Ho iniziato a scrivere da giovanissimo e ne ho fatto il mio lavoro. Dopo la laurea in Scienze Politiche e il Master in Giornalismo conseguiti alla Luiss, ho associato la passione per la scrittura a quello per lo studio dedicandomi per anni al lavoro di ricercatore. Oggi sono imprenditore di me stesso.

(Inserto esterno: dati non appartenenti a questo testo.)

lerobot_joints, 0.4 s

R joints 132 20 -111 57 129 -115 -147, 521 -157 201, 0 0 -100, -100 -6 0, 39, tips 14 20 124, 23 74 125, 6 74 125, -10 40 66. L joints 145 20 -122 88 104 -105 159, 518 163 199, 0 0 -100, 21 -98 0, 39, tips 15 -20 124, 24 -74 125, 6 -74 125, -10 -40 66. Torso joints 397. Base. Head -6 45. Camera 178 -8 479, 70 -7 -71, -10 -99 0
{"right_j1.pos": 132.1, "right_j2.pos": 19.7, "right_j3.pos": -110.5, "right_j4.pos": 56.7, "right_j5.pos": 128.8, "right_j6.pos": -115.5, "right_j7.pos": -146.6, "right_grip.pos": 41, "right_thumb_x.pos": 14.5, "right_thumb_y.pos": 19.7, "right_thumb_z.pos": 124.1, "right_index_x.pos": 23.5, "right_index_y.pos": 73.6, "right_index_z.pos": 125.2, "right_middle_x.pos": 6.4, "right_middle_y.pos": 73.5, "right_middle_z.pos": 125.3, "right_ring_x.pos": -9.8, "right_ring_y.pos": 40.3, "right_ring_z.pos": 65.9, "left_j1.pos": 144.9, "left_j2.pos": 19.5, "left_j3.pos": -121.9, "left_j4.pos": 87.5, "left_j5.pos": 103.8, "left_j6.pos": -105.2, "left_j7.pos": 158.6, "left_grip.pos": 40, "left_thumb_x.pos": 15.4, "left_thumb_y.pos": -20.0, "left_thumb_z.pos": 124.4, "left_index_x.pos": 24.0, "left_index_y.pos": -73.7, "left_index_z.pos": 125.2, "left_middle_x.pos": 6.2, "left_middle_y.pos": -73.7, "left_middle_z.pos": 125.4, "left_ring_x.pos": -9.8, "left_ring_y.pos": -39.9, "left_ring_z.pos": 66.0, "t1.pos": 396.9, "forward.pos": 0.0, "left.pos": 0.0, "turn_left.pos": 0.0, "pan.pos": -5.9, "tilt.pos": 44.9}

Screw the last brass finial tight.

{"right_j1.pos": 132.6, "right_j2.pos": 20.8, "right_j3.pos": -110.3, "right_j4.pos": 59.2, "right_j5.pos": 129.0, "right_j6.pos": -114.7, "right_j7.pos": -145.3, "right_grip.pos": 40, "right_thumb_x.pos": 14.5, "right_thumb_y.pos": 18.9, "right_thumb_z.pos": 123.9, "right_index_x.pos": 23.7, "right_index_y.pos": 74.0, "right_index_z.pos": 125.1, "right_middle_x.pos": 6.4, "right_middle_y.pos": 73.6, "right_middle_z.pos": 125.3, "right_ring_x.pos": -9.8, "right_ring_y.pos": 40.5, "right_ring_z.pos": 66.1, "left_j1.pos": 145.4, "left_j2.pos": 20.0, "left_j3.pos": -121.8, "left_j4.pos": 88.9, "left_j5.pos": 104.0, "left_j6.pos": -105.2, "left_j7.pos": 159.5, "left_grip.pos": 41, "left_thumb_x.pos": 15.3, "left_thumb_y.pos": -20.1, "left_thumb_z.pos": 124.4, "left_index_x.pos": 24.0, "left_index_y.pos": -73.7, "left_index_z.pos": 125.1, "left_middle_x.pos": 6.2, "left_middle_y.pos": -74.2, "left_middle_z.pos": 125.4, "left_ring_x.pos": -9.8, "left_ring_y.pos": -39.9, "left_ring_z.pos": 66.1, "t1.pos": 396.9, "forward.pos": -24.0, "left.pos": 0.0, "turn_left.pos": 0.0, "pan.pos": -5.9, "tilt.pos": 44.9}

Figura controversa, appartenente a un ramo minore mediceo discendente di Lorenzo il Magnifico solo in linea femminile tramite la figlia Lucrezia, fino alla fine dell’Ottocento è stata descritta dalla storiografia francese come una donna “fredda, gelosa, vendicativa, avida di potere e pronta a tutto per raggiungere i suoi scopi“, sulla stessa falsariga del ‘Principe’, che Nicolò Machiavelli ‘dedicò’ a suo padre, il duca di Urbino Lorenzo di Piero de’ Medici. Caterina, ad ogni modo, è stata ‘rivalutata’ in epoca contemporanea, soprattutto per i suoi sforzi finalizzati alla conciliazione tra cattolici e protestanti e per la sua infinita cultura: parlò italiano, francese e latino, comprese quasi perfettamente il greco e realizzò una biblioteca personale di 2.118 libri, compresi alcuni manoscritti rari, dei più disparati argomenti: dalla storia all’arte, dalla teologia all’astronomia, dalla medicina all’alchimia, da matematica e scienze a danza e musica.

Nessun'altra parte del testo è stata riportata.